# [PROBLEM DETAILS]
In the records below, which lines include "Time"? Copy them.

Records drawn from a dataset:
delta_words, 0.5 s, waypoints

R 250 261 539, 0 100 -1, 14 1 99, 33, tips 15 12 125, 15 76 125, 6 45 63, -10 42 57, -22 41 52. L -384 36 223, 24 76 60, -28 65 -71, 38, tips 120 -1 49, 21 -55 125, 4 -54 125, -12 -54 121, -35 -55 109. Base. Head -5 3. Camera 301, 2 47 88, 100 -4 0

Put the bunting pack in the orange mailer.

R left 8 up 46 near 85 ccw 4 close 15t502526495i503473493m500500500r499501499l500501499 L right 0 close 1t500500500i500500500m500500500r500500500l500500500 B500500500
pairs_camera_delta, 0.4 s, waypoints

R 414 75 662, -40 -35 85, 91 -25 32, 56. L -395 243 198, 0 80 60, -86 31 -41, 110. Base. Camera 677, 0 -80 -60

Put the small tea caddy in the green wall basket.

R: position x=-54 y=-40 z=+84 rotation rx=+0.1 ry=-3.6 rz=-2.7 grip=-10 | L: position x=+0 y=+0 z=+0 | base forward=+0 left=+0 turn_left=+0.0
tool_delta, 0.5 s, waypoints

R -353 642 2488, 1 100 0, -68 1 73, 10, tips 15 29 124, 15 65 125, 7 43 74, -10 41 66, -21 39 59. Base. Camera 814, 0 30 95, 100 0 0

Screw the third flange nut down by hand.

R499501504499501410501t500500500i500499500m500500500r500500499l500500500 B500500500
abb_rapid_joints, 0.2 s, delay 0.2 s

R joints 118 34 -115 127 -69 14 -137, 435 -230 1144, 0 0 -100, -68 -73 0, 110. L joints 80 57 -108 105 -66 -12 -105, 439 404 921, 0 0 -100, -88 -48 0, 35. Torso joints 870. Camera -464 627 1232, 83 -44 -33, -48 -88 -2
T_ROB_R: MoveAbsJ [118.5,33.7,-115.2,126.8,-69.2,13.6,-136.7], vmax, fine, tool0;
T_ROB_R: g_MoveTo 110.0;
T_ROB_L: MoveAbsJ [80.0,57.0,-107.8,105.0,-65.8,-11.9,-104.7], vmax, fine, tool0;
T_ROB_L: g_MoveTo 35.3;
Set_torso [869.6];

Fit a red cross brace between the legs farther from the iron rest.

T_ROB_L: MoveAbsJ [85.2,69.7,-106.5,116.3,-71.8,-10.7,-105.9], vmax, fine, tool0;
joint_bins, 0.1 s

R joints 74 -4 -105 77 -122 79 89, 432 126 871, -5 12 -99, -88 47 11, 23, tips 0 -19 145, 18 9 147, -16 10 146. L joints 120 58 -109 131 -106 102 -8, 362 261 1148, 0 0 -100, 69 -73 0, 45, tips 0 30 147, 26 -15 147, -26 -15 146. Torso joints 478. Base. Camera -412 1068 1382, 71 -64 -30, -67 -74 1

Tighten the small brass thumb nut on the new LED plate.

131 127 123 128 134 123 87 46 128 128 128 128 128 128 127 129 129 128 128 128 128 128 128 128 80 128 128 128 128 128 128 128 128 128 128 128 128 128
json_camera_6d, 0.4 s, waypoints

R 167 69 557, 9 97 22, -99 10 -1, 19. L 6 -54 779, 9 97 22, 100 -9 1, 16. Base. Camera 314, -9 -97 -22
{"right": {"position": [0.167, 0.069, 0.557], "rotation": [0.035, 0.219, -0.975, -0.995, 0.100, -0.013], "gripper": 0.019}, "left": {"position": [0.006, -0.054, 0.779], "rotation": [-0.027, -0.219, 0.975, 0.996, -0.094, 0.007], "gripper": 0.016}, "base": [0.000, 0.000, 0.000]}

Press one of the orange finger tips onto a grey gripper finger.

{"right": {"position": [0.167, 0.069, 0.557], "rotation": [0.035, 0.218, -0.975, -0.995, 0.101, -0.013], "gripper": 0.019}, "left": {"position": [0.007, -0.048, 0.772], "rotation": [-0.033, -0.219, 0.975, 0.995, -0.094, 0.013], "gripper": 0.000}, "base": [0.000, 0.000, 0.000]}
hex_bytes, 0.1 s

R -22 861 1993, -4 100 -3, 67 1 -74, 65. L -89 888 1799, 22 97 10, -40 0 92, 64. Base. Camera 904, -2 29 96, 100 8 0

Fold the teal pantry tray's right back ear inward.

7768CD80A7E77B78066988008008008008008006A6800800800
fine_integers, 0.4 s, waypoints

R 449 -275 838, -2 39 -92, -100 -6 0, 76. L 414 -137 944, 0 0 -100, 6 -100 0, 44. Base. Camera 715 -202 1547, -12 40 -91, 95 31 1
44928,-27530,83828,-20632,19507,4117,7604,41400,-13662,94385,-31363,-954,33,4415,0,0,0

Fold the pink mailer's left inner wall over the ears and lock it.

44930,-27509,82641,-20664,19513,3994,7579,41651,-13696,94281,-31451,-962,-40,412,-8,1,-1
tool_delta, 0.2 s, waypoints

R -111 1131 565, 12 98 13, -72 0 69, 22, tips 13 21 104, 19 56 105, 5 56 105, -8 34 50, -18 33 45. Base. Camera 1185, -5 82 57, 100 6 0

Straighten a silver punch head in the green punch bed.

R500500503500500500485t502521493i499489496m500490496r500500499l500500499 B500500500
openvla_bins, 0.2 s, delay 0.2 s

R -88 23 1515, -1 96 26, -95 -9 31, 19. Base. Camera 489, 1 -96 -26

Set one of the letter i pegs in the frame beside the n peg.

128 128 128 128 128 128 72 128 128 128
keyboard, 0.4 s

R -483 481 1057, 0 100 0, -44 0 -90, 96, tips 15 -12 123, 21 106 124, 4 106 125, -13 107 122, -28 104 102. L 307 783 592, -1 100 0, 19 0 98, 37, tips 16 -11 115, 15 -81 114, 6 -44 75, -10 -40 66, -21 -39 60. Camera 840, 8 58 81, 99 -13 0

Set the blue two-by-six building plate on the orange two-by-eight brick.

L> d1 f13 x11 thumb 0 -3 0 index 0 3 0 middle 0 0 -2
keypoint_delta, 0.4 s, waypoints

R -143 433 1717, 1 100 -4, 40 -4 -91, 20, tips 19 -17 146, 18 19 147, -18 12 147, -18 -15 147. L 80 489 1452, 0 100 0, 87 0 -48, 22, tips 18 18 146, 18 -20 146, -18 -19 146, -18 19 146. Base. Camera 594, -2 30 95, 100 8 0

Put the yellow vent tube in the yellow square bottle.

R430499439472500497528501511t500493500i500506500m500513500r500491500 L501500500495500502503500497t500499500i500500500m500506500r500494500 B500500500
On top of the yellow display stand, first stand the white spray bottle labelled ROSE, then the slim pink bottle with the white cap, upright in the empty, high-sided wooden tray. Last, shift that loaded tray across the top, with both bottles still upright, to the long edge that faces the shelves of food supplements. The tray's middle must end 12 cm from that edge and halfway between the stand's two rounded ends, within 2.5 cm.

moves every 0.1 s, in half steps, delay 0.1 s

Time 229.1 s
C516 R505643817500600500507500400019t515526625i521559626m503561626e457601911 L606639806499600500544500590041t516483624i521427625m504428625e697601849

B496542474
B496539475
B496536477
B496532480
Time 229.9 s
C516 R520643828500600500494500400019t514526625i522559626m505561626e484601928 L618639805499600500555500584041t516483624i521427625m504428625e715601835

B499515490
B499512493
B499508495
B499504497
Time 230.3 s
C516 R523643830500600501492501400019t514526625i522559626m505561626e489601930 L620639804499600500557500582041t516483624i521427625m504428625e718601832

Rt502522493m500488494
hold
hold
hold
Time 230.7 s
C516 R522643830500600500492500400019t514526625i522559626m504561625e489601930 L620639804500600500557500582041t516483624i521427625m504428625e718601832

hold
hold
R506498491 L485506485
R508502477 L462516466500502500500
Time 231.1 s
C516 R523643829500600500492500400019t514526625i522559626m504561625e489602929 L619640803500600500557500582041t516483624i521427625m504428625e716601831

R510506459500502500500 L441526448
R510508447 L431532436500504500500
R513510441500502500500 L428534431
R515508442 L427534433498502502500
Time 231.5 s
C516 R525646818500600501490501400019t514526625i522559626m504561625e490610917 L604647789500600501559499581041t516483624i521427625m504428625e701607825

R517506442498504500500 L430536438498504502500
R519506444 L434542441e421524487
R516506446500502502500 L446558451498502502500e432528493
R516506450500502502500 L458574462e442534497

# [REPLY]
Time 229.1 s
Time 229.9 s
Time 230.3 s
Time 230.7 s
Time 231.1 s
Time 231.5 s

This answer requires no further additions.